Просто волосы дыбом встают.
11 сентября, 10 утра.
Я разгадал: пауки питаются радиоволнами! Ты ведь помнишь — я с детства натуралист. Я взял у Дмитрия Сергеевича бинокулярную лупу и рассмотрел точно. У этих пауков нет желудка. И не должно быть! Зачем? Если бы человек питался радиоволнами, разве ему требовался бы желудок?
Вернее — желудок есть, но только совсем микроскопический, неизмеримо меньших размеров, чем обычно у паука. И понятно: сколько там нужно превратить ему за всю свою жизнь, чтобы сформировать тело? Доли грамма, один грамм! Не больше.
Но для чего же тогда паутина? Не знаю. Может быть, ею они, словно антенной, улавливают электромагнитную энергию.
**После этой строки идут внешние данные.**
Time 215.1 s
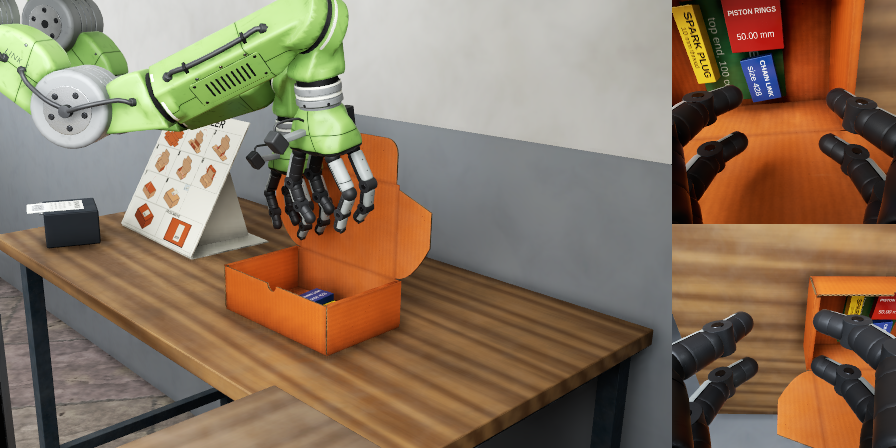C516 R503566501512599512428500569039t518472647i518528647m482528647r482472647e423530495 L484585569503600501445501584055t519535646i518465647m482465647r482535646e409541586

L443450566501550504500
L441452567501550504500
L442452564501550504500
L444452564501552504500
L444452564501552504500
Идет ли у них в организме возобновление клеток, обмен веществ? Тоже не знаю. Надо специально исследовать их. Такой возможности у меня сейчас нет.
11 сентября, 14 часов.
Только что говорил с Дмитрием Сергеевичем. Он уже не может пошевелить даже пальцем. Я из ложки лью ему в рот теплый бульон. Он считает, что болен столбняком или бешенством. А я думаю, что его отравила вода, в которую он окунулся. Как только я взглянул тогда на микроозеро, она сразу показалась мне необычной — голубоватой и в то же время слегка как бы дымчатой, словно вобравшей в себя туман. Такой бывает жидкость в аккумуляторах. Да и сам Дмитрий Сергеевич тогда же сказал, что горячие источники часто имеют особый состав. Наверно, и в этом случае так. Значит, в будущем здесь будет строительство.
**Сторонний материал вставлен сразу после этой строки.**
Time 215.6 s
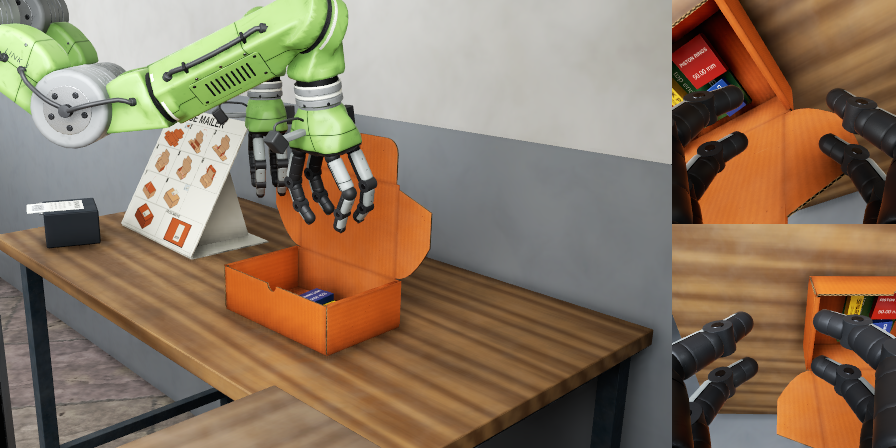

Когда я сообщил ему, что у пауков нет желудка и они, по-моему, питаются радиоволнами, он прошептал, что и человек часть энергии получает в виде лучей. Например, в виде тепла. Договорить он не смог. Он резко глотнул, его перекорежила судорога, а я беспомощно стоял над ним. Знала бы ты, как это было ужасно!
Но если и на самом деле эти пауки поглощают радиоволны, тогда я знаю, в чем выход. Надо поджечь старую гарь, и когда окрестности освободятся от паутины, связаться с базой, вызвать самолет, увезти Дмитрия Сергеевича прямо в Якутск!..
11 сентября, 19 часов.
Что делать с оленями? Выпустить их из ограды? Они уйдут за гарь: ближе нет ни ягеля, ни травы, ни грибов, ни единого зеленого ростка вообще. Лови потом! Вот и лежат они возле палатки, поджав свои заячьи хвостики, и вздыхают протяжно, как усталые люди. Если еще день-два не выйдем, они не смогут двигаться даже без всякого груза. А Дмитрию Сергеевичу тяжелей и тяжелей с каждым часом.